Йойхенен покивал головой.
— Мама, я сделаю, как ты велишь.
— Вот и слава Богу. Если это правда, то, конечно, хорошего мало…
— В Торе нет закона, по которому запрещено жениться на сестре самоубийцы. Я даже не слышал, чтобы где-нибудь был такой обычай.
— Что же это тогда?
— Всего лишь гордыня…
— Но это позор для семьи.
— У праотца Иакова тоже был позор семьи — его брат Исав.
У Иски-Темерл выступили слезы.
— Ты бы не расторг, даже если это правда?
— Расторгнуть помолвку — это не мелочь. Нельзя унижать другого. Талмуд говорит, что лучше сгореть в печи для обжига извести, чем унизить человека. Потом никакое раскаяние не спасет.
Иска-Темерл больше не могла сдерживаться. Она схватила платок и стала утирать нос и глаза. Ее сын — мудрец и праведник. Иска-Темерл разрыдалась от счастья. Всхлипывая и сморкаясь, она решила, что не позволит разорвать помолвку. Калман — богач, но, кроме того, он достойный человек. И нечего сыпать ему соль на раны, ему и без того плохо. Если такова воля Небес, Йойхенен все равно станет ребе. А раз Шимен так торопится расстроить свадьбу, значит, надо, чтобы дети поженились как можно скорее…
— Ну, показывай, что там с лапсердаком!..
В Варшаве Калман понял: распустить слух, что Мирьям-Либа умерла, — это был плохой совет. Не так-то легко обвести весь мир вокруг пальца. Пришлось раскрыть тайну сватам. Не мог же Калман на голубом глазу сказать реб Ехезкелу Винеру, что Мирьям-Либа умерла в больнице и уже похоронена. Реб Ехезкел — большая шишка в своей общине, прекрасно знаком и с погребальным братством, и со многими варшавскими врачами.
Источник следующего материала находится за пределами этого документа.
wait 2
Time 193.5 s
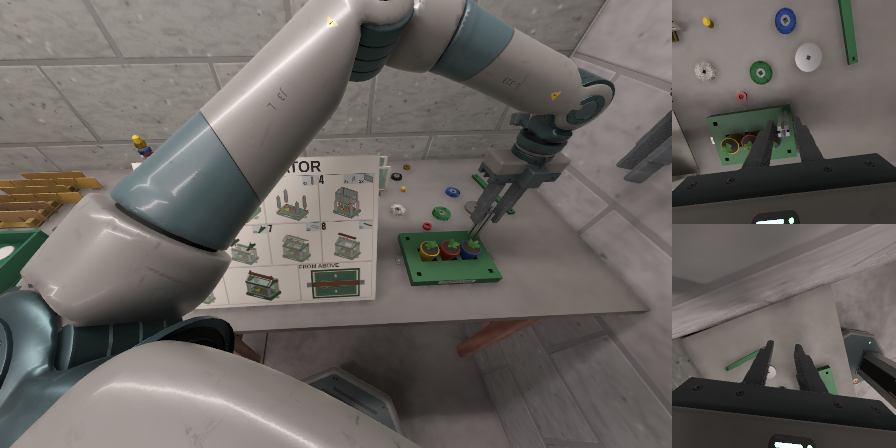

Винер не понимал, почему ни сам Калман, ни его родные не остановились у него, но сняли комнату в Гжибове. Пришлось выложить все начистоту. Реб Ехезкел сгреб в кулак бороду. У него появилось множество вопросов. Что значит сбежала? Как девушка могла встречаться с гоем, чтобы ее сестры ничего не заметили? Опять же, если никто ничего не знал, почему решили, что она сделала это добровольно? Может, что-то ее вынудило. Или она убежала с досады, что Ципеле раньше стала невестой. Калман достал из внутреннего кармана листок бумаги со стихотворением Мирьям-Либы и напомнил, что утром у амбара нашли следы мужских сапог и колбасные обрезки. Но реб Ехезкел по-прежнему сжимал бороду в кулаке. «Следы, ну и что?» — протянул он нараспев, закурил сигару и выпустил колечко дыма. Он сказал Калману, что тот сделал большую глупость. Нельзя объявлять мертвым живого человека, так поступать не принято. Калман ответил, что это была идея Майера-Йоэла.